Fiona looks down at the floor. “He's sweet. But he's not my type at all.”

I'm surprised. Fiona definitely likes attention, and Adrian would give her lots of it. “What's your type?”

“Yates,” she says, and laughs. “I mean, he's talented, he's hot. We get what each other is trying to do, you know? And anyhow, Adrian and I could never work. He's too … safe. And what good is a summer romance with a guy who lives across the country? At least if Yates and I hooked up, it'd be like a real relationship that could last all through the school year. Then I could spend my senior year hanging out with him at Space Invaded instead of at my sucky high school.” Fiona's so matter-of-fact here, it takes me by surprise. She's looking for an escape, too. “But anyway, I'm really going to go for it tonight. Mark my words, Yates and I are totally smooching.”

Poor Adrian.

“Anyhow …” Fiona digs in a shoe box for some red lipstick. “Can I just say that I'm kind of over Robyn. I mean, she thinks she's, like, the expert on everything just because her parents run a gallery. Honestly, I can barely stand her bragging.”

It's funny. I see it more from Robyn's side. I mean, she only says the stuff she does to impress Fiona. And it's not like she's making things up to look cool. It's her real life. But the more she does it, the more Fiona pulls away from her. Not that I mind.

I say, “When I first saw you and Robyn together, I thought you guys looked like you were meant to be friends. I never thought that we'd be friends.”

“Yeah. I didn't, either. But it's way more fun to hang around with someone like you, someone who doesn't really know anything. It's like this place gets to be new to me because I'm showing it to you. Seriously, before this summer, I was kind of over Philadelphia and I was burnt-out on art, too. But now I'm all inspired again, partly thanks to you. You've given me fresh eyes.” She perches herself on top of a pile of clothes on the bed and struggles to do the tiny buckle on a pair of black heels. “I was thinking … maybe I could come to your house this weekend for a sleepover. I want to see what this weird little town of Cherry Grove is like. I loved your last sketchbook piece. It got me thinking I needed to experience your life for myself.”

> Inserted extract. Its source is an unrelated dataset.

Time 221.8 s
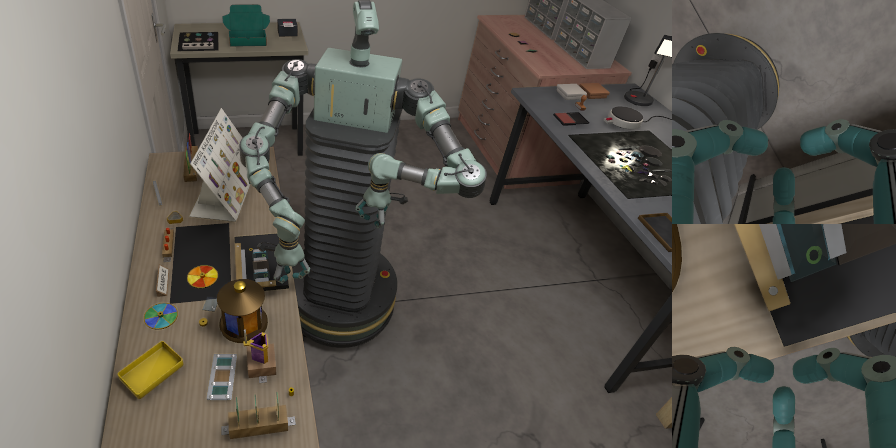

“Are you sure?” I'm surprised. I didn't think someone like Fiona would willingly step foot in the suburbs. After all, she's always making jokes about how I need to be decontaminated. Cherry Grove is this thing about me that Fiona forgives, because it's not my fault. But it's also not something she likes about me.

But Fiona's lighting up like it's the best idea ever. “Seriously, it'll be so much fun. We could run around and do dumb stuff like go to the mall and the Applebee's and make fun of everything.”

I shake my head. “You don't really want to do that.”

“I do! I want to see where you come from.” She sounds hurt, as she lies on the bed and stares at the ceiling. “I mean, you've been to my house like a million times already.”

I've only been here twice, but I don't say that. Fiona's been awesome about keeping me included and showing me things from her life. It's just that nothing at home seems worth sharing with her. And what am I going to do about Meg? Maybe I could introduce them, but I don't think so. Meg would probably be sweet and friendly, if not overly so, to cover the fact that she didn't understand why I'd be friends with someone like Fiona. And Fiona would think Meg is super corny.

But it might be cool to have Fiona come and shake up Cherry Grove in a way that I can't. Hearing her take on things could give me more confidence to go my own way, some validation to save up for September.

“I'm warning you, I doubt you'll have a good time.”

Fiona laughs off my concern as she jumps up and wriggles her way into a white tank dress. “I'll have a good time. I always have a good time.”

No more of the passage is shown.